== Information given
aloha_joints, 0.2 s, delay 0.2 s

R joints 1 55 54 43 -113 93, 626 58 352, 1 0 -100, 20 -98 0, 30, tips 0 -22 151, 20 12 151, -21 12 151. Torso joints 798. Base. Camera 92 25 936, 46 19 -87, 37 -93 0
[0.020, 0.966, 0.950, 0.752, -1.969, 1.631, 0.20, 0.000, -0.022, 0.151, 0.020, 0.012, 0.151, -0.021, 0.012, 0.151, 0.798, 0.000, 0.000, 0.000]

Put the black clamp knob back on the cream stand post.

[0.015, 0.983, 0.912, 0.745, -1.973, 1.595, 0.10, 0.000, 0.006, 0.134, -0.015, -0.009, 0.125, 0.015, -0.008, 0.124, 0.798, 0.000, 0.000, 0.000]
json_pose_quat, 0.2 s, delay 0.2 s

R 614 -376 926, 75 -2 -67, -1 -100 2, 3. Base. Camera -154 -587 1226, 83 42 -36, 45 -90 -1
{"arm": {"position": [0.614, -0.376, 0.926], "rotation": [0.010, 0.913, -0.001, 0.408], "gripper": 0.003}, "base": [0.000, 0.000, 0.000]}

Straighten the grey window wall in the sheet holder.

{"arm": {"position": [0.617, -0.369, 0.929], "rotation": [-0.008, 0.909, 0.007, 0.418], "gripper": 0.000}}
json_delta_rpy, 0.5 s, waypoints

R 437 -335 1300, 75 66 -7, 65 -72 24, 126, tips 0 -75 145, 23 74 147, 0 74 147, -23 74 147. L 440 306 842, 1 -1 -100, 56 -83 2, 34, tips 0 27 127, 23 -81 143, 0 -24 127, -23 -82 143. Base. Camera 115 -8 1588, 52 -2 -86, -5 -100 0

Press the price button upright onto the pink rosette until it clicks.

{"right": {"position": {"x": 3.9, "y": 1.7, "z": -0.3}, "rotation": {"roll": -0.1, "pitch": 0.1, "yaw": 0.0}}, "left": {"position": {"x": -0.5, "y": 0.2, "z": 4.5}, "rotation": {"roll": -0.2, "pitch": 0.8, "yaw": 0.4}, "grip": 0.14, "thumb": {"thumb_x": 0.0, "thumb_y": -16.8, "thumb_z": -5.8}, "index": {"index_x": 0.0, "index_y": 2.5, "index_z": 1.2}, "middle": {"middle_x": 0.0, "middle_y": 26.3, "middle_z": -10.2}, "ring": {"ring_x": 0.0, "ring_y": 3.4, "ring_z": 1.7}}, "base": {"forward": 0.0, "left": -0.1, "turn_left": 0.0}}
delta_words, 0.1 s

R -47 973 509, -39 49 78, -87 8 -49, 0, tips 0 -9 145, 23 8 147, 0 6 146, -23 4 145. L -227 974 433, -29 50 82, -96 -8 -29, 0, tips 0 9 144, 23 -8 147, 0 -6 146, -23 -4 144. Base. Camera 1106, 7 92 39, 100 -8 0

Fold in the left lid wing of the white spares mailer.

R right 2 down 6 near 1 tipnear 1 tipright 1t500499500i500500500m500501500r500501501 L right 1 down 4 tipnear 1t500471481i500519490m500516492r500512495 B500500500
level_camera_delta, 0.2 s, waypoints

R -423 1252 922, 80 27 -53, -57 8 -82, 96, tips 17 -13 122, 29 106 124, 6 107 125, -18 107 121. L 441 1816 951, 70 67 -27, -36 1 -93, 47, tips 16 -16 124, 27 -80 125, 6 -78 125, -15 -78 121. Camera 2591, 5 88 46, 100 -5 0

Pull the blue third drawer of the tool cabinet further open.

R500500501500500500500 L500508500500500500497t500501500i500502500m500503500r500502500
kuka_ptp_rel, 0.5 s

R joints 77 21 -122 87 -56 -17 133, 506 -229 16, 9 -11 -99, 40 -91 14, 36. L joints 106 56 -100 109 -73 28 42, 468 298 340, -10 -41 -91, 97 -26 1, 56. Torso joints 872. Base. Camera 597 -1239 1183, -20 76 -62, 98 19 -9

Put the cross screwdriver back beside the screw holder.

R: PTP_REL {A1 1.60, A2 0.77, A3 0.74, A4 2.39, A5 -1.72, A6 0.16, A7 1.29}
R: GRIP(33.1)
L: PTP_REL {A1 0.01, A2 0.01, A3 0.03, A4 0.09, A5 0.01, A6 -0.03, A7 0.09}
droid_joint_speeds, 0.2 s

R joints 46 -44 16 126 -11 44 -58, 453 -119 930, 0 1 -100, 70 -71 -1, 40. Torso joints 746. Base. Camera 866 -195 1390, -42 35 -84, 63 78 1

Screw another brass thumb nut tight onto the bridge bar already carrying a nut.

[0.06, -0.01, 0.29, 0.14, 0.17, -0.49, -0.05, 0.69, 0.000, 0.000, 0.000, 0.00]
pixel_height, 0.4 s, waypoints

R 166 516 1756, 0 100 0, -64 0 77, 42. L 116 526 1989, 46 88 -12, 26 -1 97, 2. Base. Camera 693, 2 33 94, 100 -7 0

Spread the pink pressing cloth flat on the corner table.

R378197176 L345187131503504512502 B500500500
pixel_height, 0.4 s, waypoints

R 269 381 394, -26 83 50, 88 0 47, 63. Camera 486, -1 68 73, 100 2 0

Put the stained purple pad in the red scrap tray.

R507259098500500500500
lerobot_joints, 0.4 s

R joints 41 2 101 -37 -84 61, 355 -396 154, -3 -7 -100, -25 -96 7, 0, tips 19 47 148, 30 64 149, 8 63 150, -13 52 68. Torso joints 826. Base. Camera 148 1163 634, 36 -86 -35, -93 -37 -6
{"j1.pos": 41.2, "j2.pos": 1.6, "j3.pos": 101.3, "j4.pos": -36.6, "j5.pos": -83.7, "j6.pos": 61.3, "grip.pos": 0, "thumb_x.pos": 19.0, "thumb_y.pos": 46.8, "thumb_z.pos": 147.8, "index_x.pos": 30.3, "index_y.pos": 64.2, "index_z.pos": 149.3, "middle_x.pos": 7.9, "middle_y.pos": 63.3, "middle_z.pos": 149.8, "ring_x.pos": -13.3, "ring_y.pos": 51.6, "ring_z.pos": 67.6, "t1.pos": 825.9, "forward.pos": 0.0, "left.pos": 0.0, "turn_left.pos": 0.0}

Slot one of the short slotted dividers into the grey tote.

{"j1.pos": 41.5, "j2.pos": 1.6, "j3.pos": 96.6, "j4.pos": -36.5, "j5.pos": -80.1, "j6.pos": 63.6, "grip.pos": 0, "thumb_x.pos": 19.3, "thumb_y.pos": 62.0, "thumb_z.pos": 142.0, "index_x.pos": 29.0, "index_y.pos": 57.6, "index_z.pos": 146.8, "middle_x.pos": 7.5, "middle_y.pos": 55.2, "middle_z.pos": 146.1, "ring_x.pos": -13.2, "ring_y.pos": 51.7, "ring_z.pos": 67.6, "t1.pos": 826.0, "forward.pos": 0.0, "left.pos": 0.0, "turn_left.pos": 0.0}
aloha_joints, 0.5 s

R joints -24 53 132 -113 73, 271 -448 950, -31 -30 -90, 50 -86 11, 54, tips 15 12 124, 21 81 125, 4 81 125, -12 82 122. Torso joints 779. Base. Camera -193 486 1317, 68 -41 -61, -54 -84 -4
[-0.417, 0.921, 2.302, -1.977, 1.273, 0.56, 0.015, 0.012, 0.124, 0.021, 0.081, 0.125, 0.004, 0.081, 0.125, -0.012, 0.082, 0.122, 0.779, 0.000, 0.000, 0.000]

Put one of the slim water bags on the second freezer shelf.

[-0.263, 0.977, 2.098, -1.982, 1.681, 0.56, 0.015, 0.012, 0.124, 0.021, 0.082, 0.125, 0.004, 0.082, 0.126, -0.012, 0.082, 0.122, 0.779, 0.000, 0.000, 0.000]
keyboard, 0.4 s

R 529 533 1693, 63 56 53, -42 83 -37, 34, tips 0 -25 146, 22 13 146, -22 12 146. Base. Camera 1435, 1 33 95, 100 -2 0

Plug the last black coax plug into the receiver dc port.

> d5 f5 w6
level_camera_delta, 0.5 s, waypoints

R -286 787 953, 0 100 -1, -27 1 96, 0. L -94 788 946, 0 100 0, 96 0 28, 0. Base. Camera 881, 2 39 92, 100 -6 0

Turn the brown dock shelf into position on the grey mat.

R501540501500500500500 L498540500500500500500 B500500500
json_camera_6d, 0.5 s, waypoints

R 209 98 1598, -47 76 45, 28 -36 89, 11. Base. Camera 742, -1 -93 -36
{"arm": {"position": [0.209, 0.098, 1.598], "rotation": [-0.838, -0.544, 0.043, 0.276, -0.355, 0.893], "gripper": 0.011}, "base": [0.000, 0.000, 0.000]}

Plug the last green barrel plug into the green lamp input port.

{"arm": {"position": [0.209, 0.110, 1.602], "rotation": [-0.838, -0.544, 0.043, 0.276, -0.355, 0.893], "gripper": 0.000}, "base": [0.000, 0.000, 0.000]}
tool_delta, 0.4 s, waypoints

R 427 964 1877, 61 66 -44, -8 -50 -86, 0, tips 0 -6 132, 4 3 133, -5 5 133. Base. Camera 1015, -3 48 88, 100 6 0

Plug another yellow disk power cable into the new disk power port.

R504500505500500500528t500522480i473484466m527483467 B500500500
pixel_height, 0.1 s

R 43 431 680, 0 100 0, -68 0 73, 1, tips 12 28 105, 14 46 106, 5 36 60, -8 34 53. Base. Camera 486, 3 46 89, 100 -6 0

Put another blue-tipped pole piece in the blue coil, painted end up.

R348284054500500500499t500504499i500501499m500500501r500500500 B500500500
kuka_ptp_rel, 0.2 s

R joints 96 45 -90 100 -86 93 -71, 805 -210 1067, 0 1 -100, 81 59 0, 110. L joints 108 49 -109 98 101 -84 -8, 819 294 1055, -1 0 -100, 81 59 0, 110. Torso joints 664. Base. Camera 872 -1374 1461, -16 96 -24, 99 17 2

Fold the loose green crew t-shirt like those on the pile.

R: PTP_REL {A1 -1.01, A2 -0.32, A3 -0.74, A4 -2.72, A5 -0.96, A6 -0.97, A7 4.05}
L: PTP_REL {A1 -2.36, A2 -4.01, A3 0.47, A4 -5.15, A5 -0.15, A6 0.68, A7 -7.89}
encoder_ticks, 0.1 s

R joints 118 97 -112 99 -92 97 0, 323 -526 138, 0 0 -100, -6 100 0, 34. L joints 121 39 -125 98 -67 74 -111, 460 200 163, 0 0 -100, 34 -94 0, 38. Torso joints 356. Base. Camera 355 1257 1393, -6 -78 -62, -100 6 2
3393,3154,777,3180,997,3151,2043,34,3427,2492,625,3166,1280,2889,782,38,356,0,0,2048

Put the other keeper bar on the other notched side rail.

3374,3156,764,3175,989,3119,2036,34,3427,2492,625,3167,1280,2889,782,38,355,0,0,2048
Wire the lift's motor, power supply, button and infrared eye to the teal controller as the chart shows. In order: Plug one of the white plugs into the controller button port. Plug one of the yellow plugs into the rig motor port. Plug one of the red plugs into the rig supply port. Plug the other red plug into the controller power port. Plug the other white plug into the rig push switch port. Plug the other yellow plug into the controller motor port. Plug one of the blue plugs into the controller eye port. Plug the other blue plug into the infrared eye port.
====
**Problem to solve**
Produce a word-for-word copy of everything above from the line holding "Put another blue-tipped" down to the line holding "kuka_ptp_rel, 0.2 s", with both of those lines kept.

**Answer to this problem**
Put another blue-tipped pole piece in the blue coil, painted end up.

R348284054500500500499t500504499i500501499m500500501r500500500 B500500500
kuka_ptp_rel, 0.2 s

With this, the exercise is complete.